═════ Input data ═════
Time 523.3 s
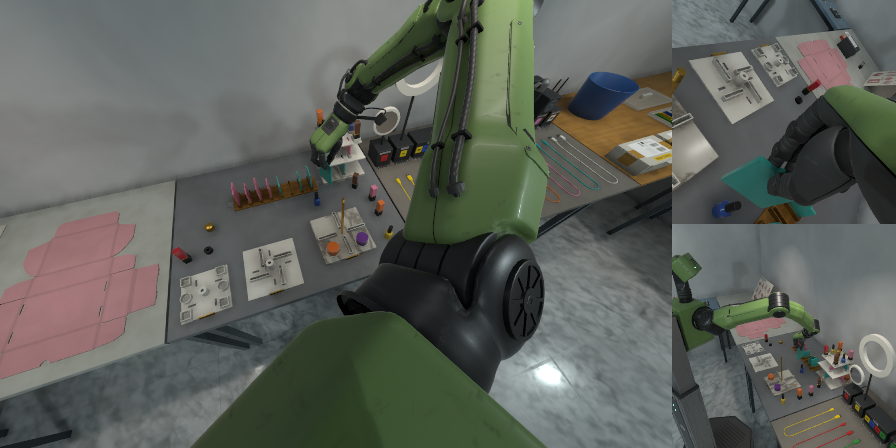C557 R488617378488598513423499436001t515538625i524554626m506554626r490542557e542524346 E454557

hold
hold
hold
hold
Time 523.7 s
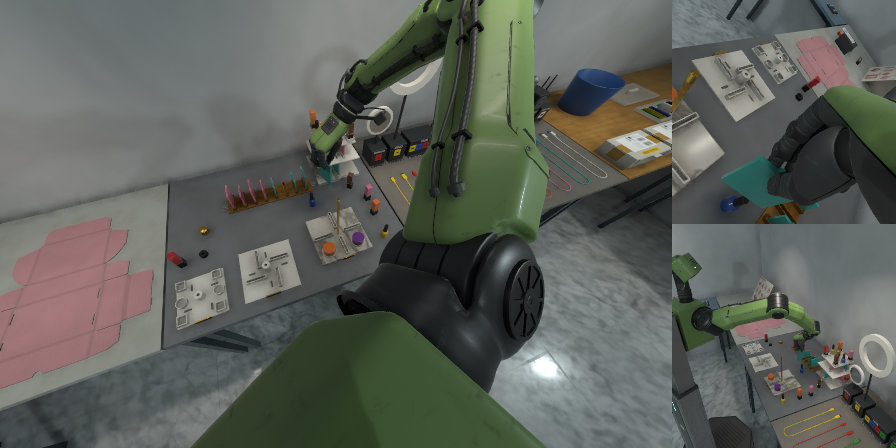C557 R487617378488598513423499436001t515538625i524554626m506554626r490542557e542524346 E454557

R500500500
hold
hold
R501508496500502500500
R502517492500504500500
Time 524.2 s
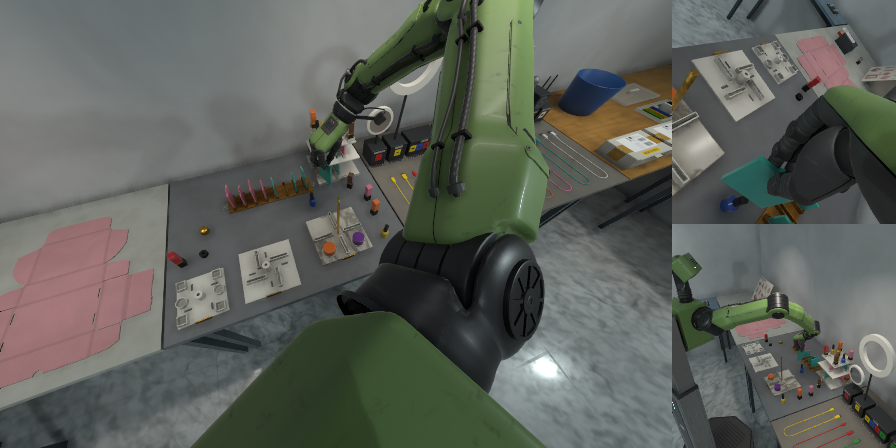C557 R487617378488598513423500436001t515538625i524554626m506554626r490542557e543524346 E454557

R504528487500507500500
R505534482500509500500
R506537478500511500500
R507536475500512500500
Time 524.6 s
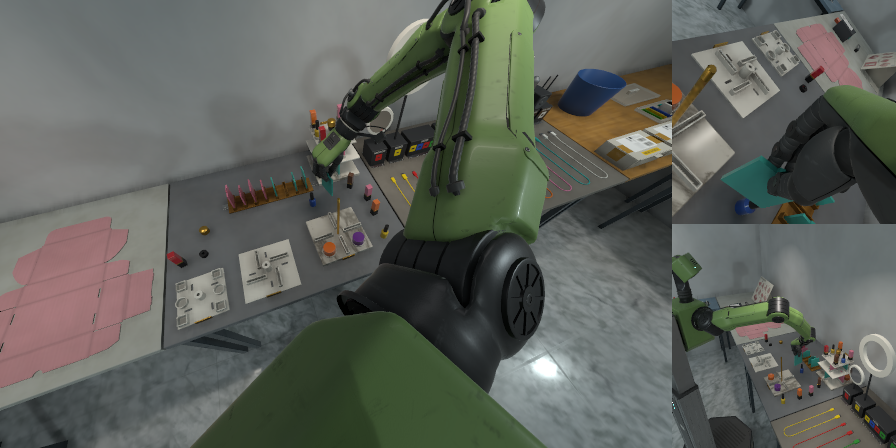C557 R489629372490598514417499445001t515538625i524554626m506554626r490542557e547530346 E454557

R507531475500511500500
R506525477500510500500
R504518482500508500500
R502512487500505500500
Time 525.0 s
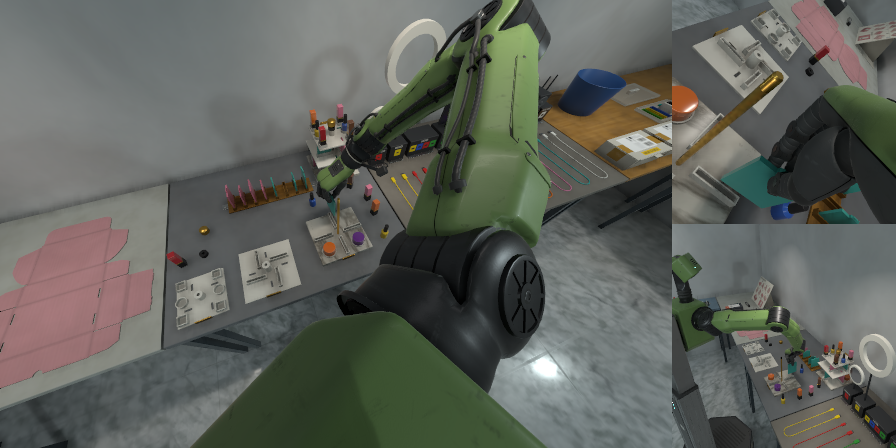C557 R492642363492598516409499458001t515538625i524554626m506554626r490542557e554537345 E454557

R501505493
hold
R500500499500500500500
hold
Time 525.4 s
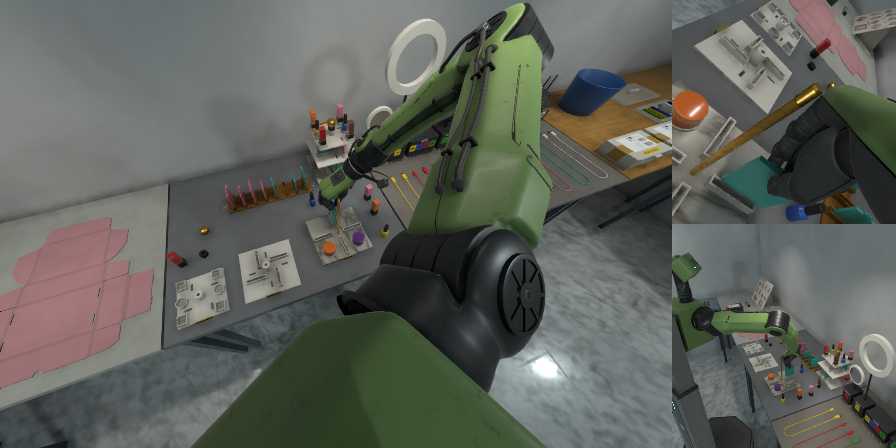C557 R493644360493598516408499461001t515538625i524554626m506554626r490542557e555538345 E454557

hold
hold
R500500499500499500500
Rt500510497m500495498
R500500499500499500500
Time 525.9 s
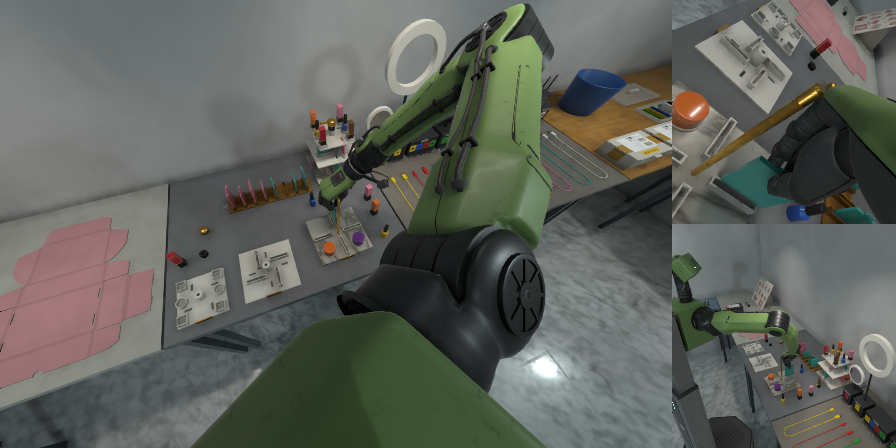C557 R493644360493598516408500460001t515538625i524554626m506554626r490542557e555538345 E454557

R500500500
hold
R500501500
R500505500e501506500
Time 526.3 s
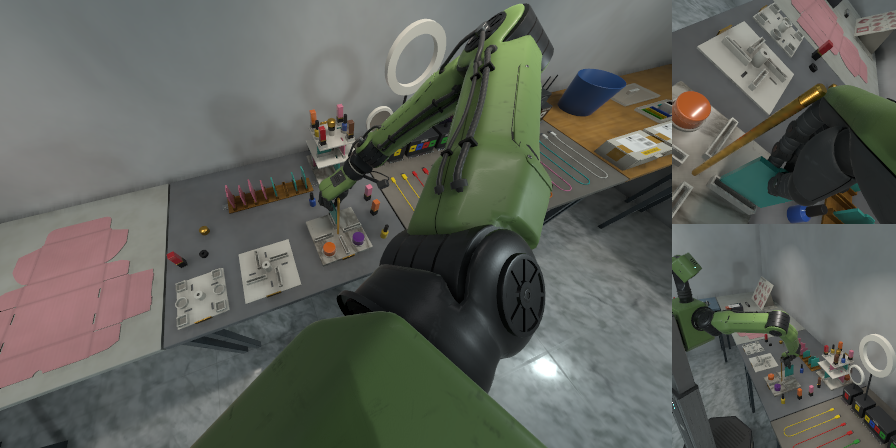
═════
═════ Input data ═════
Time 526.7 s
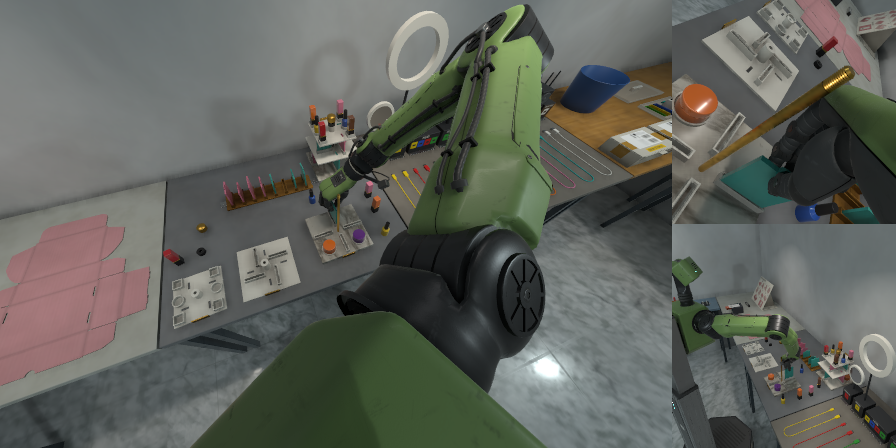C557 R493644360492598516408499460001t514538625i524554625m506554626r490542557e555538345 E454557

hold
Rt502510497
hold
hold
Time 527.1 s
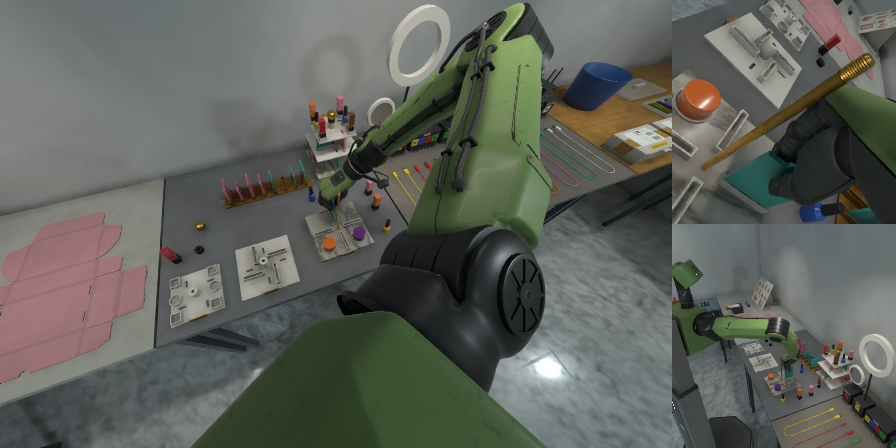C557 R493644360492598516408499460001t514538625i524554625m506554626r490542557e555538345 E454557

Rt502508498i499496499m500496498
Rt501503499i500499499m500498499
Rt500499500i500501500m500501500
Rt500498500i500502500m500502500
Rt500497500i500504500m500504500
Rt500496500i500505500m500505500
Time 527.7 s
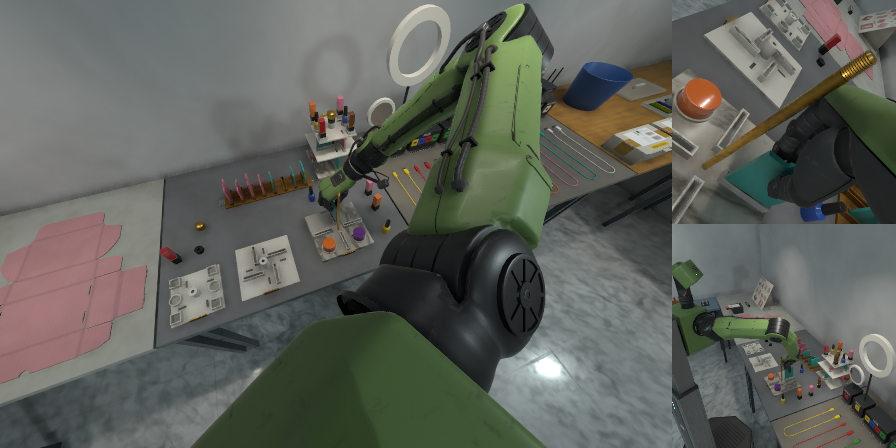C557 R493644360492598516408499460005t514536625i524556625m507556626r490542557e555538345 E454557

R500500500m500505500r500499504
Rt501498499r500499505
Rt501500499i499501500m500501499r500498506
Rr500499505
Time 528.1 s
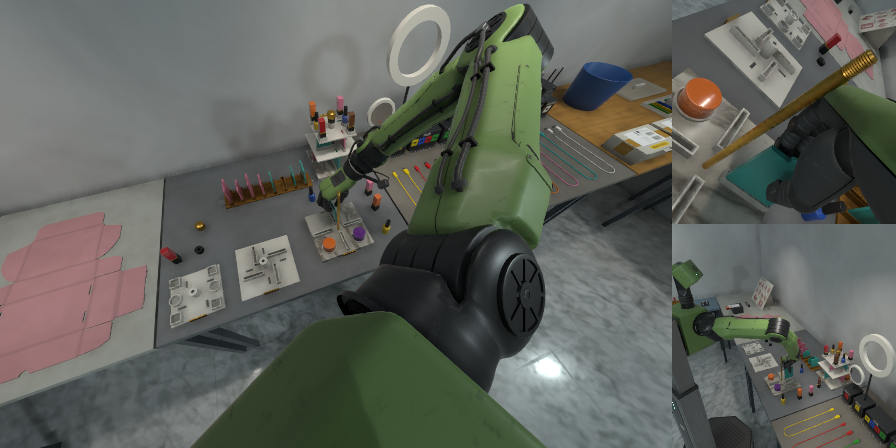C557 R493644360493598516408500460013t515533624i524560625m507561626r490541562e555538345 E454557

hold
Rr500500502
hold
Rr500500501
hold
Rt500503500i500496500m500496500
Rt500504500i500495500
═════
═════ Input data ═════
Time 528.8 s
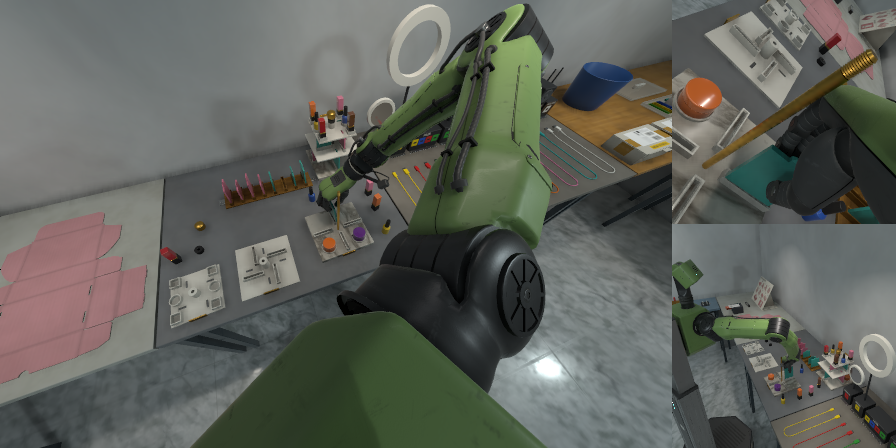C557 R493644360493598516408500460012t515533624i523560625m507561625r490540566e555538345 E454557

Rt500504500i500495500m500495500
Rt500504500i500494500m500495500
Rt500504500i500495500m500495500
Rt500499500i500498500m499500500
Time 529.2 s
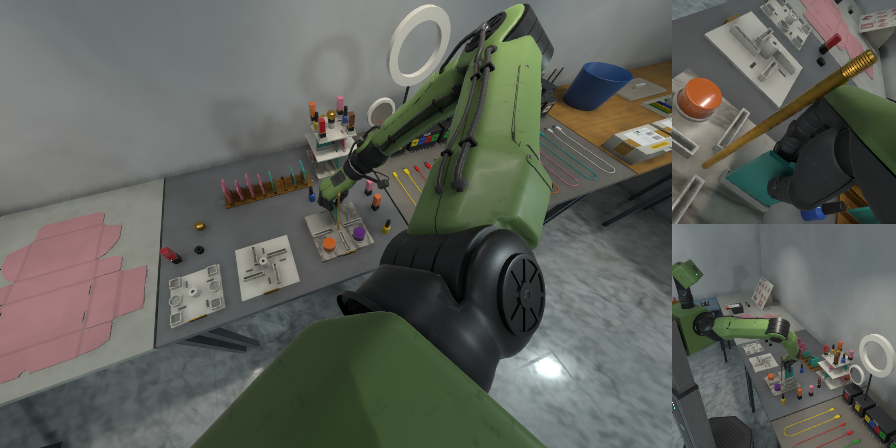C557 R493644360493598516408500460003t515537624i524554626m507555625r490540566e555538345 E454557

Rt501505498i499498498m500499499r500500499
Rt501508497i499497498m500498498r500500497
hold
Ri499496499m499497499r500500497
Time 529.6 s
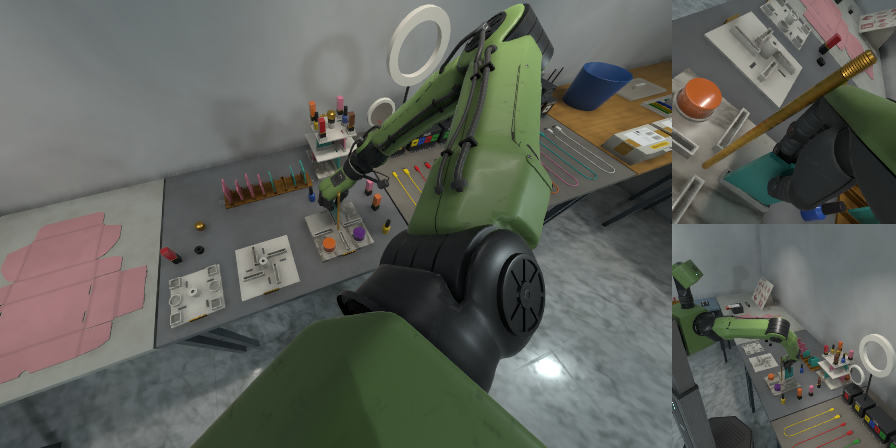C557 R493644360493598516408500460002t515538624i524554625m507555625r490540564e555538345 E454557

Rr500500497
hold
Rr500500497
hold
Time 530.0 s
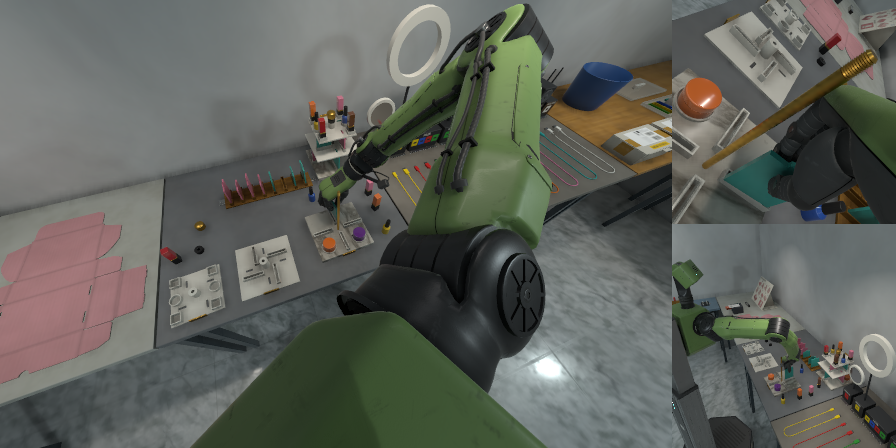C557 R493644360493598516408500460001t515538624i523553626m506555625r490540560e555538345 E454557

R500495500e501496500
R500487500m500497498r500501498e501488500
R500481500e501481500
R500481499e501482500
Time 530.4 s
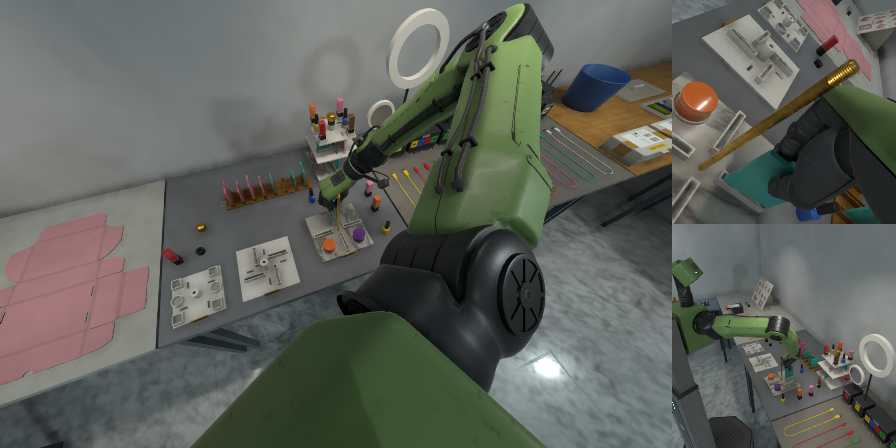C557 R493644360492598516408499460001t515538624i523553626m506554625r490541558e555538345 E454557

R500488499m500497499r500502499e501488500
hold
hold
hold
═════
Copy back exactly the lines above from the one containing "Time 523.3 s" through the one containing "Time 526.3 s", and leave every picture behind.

Time 523.3 s
C557 R488617378488598513423499436001t515538625i524554626m506554626r490542557e542524346 E454557

hold
hold
hold
hold
Time 523.7 s
C557 R487617378488598513423499436001t515538625i524554626m506554626r490542557e542524346 E454557

R500500500
hold
hold
R501508496500502500500
R502517492500504500500
Time 524.2 s
C557 R487617378488598513423500436001t515538625i524554626m506554626r490542557e543524346 E454557

R504528487500507500500
R505534482500509500500
R506537478500511500500
R507536475500512500500
Time 524.6 s
C557 R489629372490598514417499445001t515538625i524554626m506554626r490542557e547530346 E454557

R507531475500511500500
R506525477500510500500
R504518482500508500500
R502512487500505500500
Time 525.0 s
C557 R492642363492598516409499458001t515538625i524554626m506554626r490542557e554537345 E454557

R501505493
hold
R500500499500500500500
hold
Time 525.4 s
C557 R493644360493598516408499461001t515538625i524554626m506554626r490542557e555538345 E454557

hold
hold
R500500499500499500500
Rt500510497m500495498
R500500499500499500500
Time 525.9 s
C557 R493644360493598516408500460001t515538625i524554626m506554626r490542557e555538345 E454557

R500500500
hold
R500501500
R500505500e501506500
Time 526.3 s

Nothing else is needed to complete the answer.